TRENTON (LifeSiteNews) – New Jersey Democrat Gov. Phil Murphy claims his decision to sign a law codifying a “fundamental right” to abortion does not compromise his professed Catholic identity, despite the Church’s unambiguous teachings against the shedding of innocent blood and the “grave offense” of abortion.
Bill S49/A6260 “codifies the constitutional right … recognized by the New Jersey Supreme Court, to freedom of reproductive choice, including the right to access contraception” and “to terminate a pregnancy.” All current and future policies must “conform” to its “provisions and the express or implied purposes,” lest they be “subject to invalidation.”
“This would allow for abortions at any time and for any reason, up until birth,” as well as allow “non-physician healthcare professionals to perform abortion services” and potentially “force New Jersey’s healthcare workers with moral, religious, or ethical objections to perform or participate in abortions,” the New Jersey Catholic Conference warns.
Nevertheless, Murphy signed the bill into law Thursday, justifying it as preparation for the U.S. Supreme Court “preparing to take a wrecking ball to its own precedent, Roe v.
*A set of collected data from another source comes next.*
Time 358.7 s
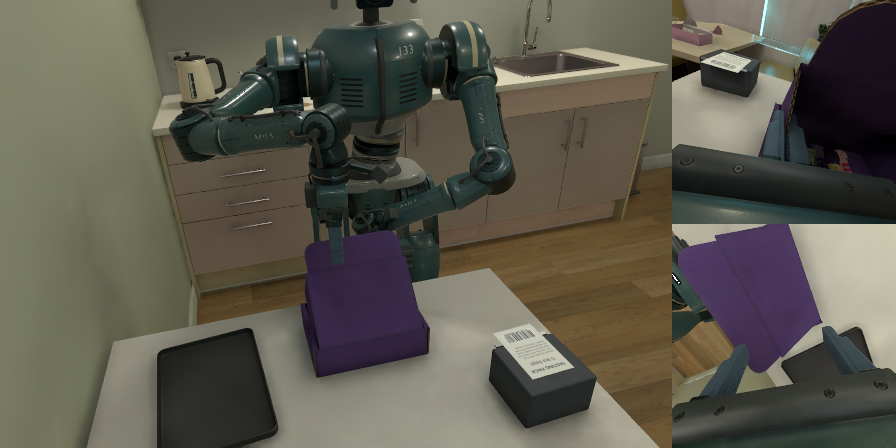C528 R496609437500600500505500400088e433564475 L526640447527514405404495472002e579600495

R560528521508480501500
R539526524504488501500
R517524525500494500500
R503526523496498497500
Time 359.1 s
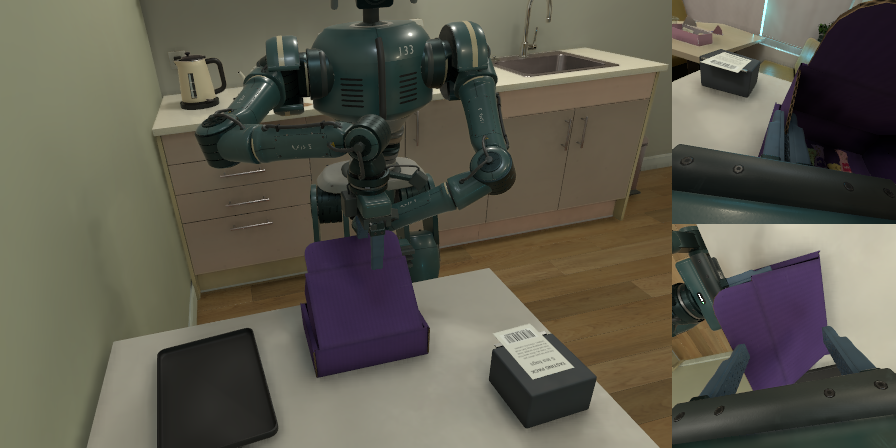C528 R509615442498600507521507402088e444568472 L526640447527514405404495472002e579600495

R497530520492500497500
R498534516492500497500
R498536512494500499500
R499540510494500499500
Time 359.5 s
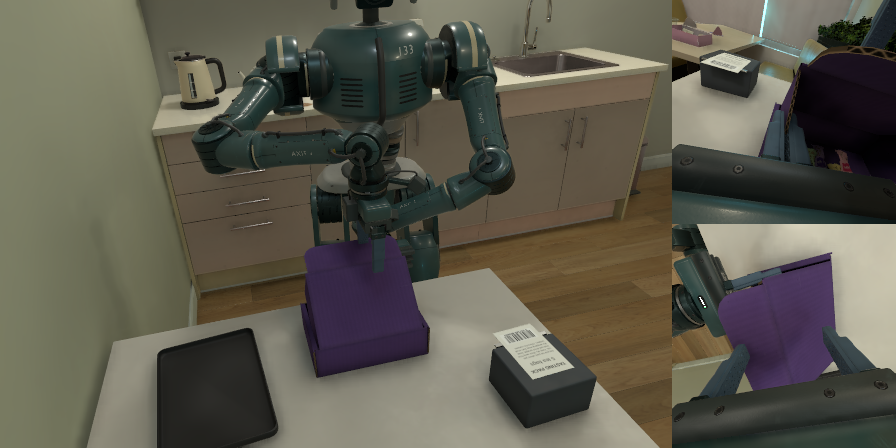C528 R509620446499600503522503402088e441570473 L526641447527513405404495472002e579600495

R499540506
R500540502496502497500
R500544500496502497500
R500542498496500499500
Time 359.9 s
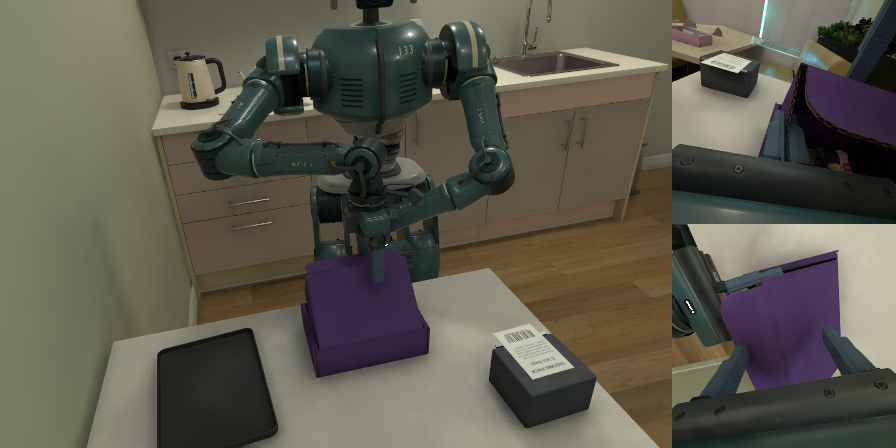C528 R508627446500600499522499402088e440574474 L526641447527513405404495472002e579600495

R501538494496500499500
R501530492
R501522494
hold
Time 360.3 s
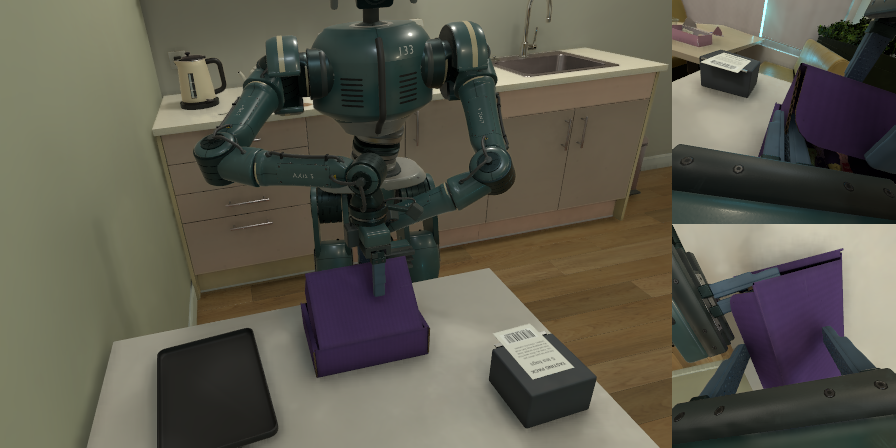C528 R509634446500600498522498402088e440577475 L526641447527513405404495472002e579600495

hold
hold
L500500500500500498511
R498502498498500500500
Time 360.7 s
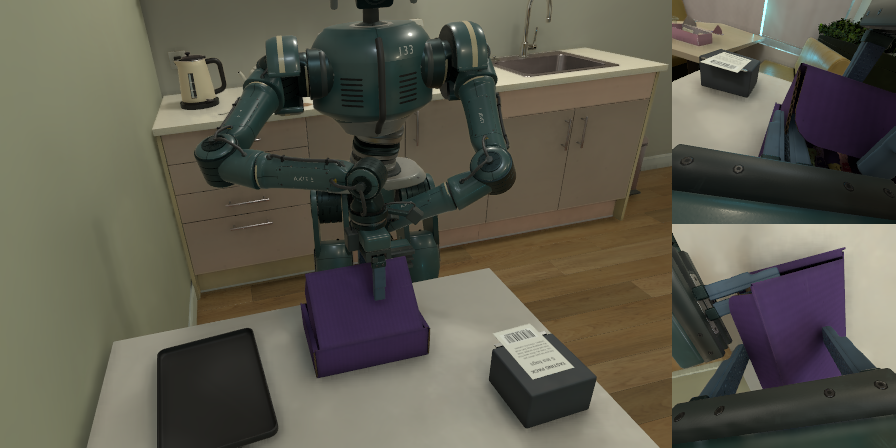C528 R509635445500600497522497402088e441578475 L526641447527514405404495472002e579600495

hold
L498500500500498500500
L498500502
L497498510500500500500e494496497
Wade,” which “would also demolish our case-law based foundation here in New Jersey,” New Jersey 101.5 reports. Murphy was referring to the Court’s pending review of Mississippi’s 15-week abortion ban.
“To those on the other side of this issue – and there are many overwhelmingly well-intentioned people, many of whom by the way have reached out to me directly – I hope that we can come together in the greater calling of our faiths to make parenthood an easier, safer and healthier choice for anyone or any family in search of support,” he added. “We can each hold our own personal, deeply felt views and still respect each individual’s ability to make their own decisions.”
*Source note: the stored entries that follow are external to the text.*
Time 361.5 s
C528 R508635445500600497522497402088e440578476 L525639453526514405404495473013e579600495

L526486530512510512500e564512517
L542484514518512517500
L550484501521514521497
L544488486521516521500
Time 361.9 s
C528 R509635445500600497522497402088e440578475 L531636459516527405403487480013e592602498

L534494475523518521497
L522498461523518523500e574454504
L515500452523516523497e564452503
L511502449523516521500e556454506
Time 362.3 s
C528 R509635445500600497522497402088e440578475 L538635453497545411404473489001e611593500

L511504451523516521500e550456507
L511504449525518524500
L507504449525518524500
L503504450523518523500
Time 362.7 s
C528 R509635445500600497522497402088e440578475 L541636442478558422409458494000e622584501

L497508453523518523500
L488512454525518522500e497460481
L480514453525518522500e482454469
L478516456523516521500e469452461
“Last week, Rev. Pat Conroy, a Jesuit priest who served as chaplain for the House of Representatives for 10 years spoke to the Washington Post about being pro-choice and Catholic, as I am,” Murphy continued. “And he said, and I quote Father Conroy, ‘A good Catholic in our system could be saying given women in our system have this constitutional right, our task as fellow Christians or as Catholics is to make it possible for her to optimize her ability to make the choice.’”
“My own journey and evolution on this issue has not been easy and is one that through great reflection has landed on ultimate respect and trust for others,” the governor went on. “Respect especially for those with limited means for whom restrictions on access to reproductive health care has the most devastating effect, and trust that each of us is our own best judge and advisor.”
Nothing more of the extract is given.